Live Updates: Russia’s War in Ukraine

Inside a cell in a pre-trial detention center, allegedly used by Russian forces to imprison and torture civilians, on November 16, in Kherson, Ukraine. (Chris McGrath/Getty Images)

There is “increasing evidence” of “systemic war crimes” committed in “all areas where Russian forces have been deployed” in Ukraine, a senior US State Department official said on Monday.

“This includes deliberate, indiscriminate and disproportionate attacks against the civilian population and elements of the civilian infrastructure”, abuses against civilians and prisoners of war and “efforts to conceal these crimes”, reports of executions, of torture and sexual violence, United States Goodwill Ambassador for Global Criminal Justice Beth Van Schaack told reporters during a call.

Russia has been accused of deliberately targeting Ukraine’s civilian electricity grid with the aim of depriving the civilian population of electricity and heating, an act that would amount to a war crime.

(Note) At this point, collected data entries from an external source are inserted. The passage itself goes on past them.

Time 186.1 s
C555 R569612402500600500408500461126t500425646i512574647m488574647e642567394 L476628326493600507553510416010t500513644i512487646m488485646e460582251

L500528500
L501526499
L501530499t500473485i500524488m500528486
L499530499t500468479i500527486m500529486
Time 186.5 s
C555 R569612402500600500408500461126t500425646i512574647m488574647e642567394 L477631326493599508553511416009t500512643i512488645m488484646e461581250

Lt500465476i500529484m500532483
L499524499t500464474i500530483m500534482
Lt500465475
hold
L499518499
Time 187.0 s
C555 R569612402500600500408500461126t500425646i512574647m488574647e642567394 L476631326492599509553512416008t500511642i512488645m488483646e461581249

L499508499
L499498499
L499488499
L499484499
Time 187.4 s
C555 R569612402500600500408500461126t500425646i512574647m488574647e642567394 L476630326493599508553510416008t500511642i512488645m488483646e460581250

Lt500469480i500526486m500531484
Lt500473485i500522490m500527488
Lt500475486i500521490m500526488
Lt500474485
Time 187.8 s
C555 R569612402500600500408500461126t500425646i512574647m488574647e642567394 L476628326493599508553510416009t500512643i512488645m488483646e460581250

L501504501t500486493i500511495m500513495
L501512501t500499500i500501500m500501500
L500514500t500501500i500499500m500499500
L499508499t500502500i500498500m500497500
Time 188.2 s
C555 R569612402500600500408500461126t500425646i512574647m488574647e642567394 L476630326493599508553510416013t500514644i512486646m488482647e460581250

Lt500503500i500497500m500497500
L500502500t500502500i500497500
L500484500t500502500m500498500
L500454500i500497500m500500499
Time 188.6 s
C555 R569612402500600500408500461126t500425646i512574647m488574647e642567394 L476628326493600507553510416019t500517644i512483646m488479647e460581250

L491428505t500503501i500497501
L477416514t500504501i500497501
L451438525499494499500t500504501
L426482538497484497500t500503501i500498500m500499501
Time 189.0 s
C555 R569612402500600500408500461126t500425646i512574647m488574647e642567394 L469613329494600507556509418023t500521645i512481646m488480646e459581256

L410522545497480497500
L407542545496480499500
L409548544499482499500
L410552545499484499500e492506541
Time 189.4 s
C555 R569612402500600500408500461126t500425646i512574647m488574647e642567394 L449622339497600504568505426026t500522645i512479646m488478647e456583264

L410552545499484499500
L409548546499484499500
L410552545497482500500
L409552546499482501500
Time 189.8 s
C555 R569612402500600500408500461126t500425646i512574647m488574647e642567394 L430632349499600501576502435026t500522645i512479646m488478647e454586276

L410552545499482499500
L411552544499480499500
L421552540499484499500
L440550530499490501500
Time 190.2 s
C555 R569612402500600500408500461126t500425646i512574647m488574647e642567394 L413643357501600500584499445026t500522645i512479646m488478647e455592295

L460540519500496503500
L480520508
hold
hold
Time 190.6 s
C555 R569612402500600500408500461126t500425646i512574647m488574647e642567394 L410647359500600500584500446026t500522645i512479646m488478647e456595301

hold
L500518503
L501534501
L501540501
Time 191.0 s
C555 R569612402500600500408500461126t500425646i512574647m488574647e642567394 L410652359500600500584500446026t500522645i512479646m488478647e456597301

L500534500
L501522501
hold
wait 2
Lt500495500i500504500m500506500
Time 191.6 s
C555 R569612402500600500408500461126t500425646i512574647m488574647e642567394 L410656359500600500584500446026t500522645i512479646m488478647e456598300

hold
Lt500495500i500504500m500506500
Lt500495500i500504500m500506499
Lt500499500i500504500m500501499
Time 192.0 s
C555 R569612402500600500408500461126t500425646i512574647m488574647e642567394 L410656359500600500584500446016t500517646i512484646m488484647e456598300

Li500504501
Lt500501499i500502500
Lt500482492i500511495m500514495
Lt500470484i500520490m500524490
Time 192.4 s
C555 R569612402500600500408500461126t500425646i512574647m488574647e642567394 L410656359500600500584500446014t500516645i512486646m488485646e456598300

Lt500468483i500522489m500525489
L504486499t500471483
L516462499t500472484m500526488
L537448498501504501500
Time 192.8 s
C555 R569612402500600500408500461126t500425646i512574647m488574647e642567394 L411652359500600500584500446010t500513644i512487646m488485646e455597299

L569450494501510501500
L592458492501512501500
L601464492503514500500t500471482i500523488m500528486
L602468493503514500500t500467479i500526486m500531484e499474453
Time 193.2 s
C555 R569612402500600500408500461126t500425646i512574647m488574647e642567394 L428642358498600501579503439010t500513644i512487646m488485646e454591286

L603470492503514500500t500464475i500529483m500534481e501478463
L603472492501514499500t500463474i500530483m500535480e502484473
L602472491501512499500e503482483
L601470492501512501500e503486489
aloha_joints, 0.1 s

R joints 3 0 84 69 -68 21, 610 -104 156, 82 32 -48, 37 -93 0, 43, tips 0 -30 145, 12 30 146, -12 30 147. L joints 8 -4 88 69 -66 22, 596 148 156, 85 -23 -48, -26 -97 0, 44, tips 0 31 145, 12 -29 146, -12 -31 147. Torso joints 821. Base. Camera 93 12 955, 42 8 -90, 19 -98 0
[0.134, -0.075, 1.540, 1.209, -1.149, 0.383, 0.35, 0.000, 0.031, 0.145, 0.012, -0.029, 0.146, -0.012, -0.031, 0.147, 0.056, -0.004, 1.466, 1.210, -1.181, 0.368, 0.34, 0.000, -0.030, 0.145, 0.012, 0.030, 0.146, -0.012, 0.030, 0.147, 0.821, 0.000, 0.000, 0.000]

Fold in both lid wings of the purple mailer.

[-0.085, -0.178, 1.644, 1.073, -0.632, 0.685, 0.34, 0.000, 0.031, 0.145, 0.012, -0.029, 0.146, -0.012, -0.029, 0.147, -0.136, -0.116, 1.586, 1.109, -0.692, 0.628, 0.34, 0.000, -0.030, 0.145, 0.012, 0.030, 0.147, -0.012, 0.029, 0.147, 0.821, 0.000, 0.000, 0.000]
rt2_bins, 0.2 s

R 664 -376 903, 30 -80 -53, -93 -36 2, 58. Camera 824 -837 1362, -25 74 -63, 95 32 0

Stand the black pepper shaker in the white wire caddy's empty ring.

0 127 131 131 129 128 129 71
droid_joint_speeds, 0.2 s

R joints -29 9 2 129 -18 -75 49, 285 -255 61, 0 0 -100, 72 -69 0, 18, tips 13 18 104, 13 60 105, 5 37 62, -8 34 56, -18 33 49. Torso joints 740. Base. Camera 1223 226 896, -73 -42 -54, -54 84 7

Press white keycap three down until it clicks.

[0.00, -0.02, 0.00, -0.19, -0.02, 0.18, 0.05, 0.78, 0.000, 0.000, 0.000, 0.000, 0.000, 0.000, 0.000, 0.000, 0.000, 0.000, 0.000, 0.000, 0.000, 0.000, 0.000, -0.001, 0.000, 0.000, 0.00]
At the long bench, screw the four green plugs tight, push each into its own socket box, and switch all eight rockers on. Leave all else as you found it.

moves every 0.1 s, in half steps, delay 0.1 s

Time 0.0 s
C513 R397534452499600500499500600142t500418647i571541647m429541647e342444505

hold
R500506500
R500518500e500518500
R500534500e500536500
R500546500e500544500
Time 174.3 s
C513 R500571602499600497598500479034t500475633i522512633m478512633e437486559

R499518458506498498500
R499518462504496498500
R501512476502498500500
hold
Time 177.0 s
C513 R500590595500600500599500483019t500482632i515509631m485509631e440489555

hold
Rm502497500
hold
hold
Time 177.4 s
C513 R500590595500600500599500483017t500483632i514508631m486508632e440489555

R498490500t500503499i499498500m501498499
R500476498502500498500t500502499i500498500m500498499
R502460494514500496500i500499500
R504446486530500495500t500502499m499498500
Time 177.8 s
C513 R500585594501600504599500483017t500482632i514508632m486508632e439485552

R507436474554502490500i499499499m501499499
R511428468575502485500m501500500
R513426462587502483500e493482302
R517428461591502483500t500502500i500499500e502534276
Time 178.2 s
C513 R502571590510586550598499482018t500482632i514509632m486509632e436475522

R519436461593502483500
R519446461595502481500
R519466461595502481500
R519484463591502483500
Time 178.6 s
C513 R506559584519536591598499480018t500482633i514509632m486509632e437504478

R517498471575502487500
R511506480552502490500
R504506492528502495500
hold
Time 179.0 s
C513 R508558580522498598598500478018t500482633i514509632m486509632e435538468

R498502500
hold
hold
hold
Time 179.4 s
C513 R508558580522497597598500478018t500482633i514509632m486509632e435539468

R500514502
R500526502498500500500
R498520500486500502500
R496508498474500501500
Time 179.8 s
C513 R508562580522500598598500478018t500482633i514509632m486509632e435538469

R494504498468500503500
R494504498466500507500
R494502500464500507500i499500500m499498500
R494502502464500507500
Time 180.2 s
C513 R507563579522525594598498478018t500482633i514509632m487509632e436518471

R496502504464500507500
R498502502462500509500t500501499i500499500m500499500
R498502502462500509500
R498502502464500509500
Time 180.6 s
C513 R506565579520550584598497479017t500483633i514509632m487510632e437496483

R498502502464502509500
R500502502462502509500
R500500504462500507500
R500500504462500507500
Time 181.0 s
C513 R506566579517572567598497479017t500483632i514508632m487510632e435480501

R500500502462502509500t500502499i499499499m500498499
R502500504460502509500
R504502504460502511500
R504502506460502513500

Van Schaack said it was difficult to determine that particular individual strikes would be war crimes, noting that “each individual strike must be assessed against whether there were military objectives nearby, or whether they are ‘were purely civilian objects’, but said ‘there is a constant pattern of attacks on civilian elements.

Van Schaack also pointed to Russia’s “construction of a vast transnational infrastructure of filter operations, to which thousands of Ukrainian citizens have now been subjected”, which is a violation of international law.

“There are compelling reports describing physical and psychological abuse, including summary executions, in the operations, forcible transfer and deportation of thousands of Ukrainian children, who were forcibly abducted and adopted by families in Russia,” she said.

The United States supports the International Criminal Court, the Ukrainian Attorney General’s Office – which “has already identified thousands of incidents that may constitute war crimes” – the United Nations Commission of Inquiry, a joint investigative team European, said Van Schaack.